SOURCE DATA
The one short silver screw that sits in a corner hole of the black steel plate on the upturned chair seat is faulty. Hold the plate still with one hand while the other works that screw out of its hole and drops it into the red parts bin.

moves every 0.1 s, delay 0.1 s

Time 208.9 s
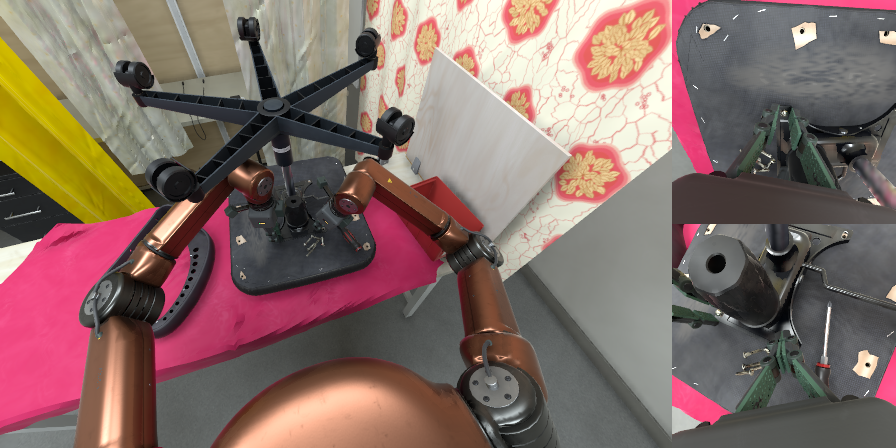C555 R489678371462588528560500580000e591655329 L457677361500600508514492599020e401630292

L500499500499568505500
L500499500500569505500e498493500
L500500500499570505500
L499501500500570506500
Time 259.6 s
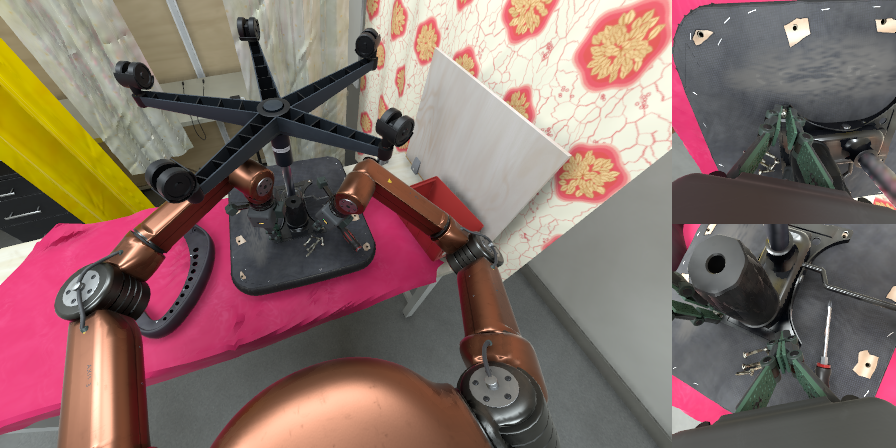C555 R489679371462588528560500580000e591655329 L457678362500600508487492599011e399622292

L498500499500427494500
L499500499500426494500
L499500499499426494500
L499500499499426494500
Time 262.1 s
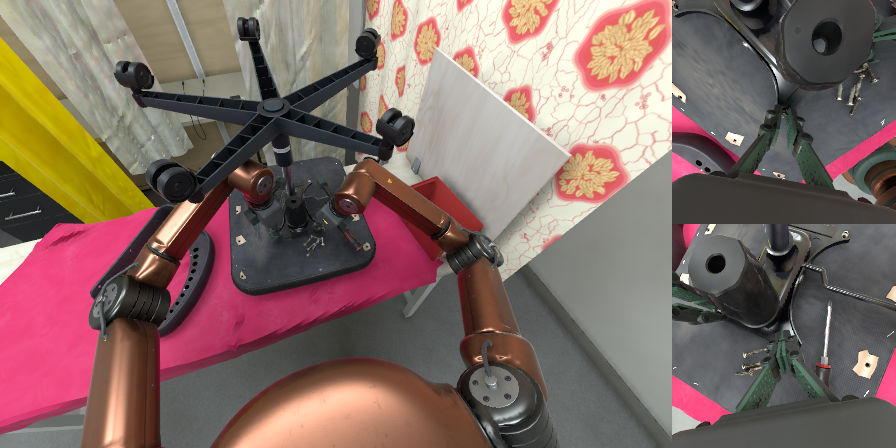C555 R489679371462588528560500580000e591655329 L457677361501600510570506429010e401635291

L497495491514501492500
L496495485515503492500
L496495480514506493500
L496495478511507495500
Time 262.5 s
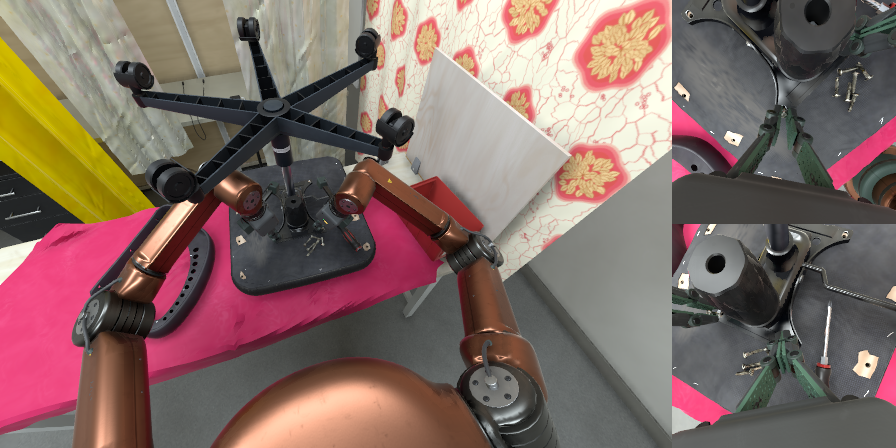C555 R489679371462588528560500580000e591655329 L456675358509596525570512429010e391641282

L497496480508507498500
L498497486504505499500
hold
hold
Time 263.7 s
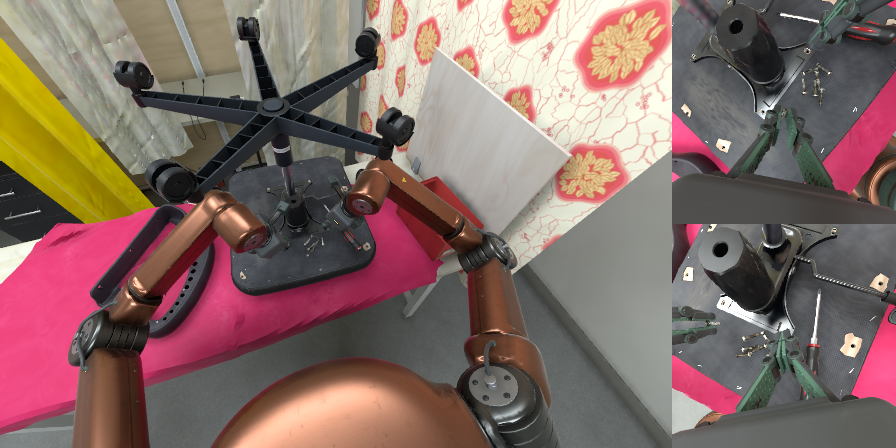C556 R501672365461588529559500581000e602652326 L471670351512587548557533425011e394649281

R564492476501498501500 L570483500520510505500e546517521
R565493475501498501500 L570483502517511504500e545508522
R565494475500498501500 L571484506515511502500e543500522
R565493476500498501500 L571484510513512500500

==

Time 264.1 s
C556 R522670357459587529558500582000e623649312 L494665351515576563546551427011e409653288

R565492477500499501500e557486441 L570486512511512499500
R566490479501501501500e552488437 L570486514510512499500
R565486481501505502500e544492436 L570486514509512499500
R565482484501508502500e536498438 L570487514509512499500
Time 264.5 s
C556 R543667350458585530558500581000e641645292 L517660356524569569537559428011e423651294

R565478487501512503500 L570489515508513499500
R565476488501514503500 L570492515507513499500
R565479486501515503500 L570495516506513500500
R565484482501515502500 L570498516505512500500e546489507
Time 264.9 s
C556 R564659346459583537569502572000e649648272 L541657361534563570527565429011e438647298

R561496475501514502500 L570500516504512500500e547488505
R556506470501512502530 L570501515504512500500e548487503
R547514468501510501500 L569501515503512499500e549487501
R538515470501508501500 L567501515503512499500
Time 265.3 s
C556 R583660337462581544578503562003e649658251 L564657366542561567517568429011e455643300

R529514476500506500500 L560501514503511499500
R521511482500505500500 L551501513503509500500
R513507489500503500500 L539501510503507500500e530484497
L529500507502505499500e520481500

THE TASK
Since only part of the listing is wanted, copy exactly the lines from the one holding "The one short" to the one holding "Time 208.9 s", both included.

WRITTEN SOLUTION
The one short silver screw that sits in a corner hole of the black steel plate on the upturned chair seat is faulty. Hold the plate still with one hand while the other works that screw out of its hole and drops it into the red parts bin.

moves every 0.1 s, delay 0.1 s

Time 208.9 s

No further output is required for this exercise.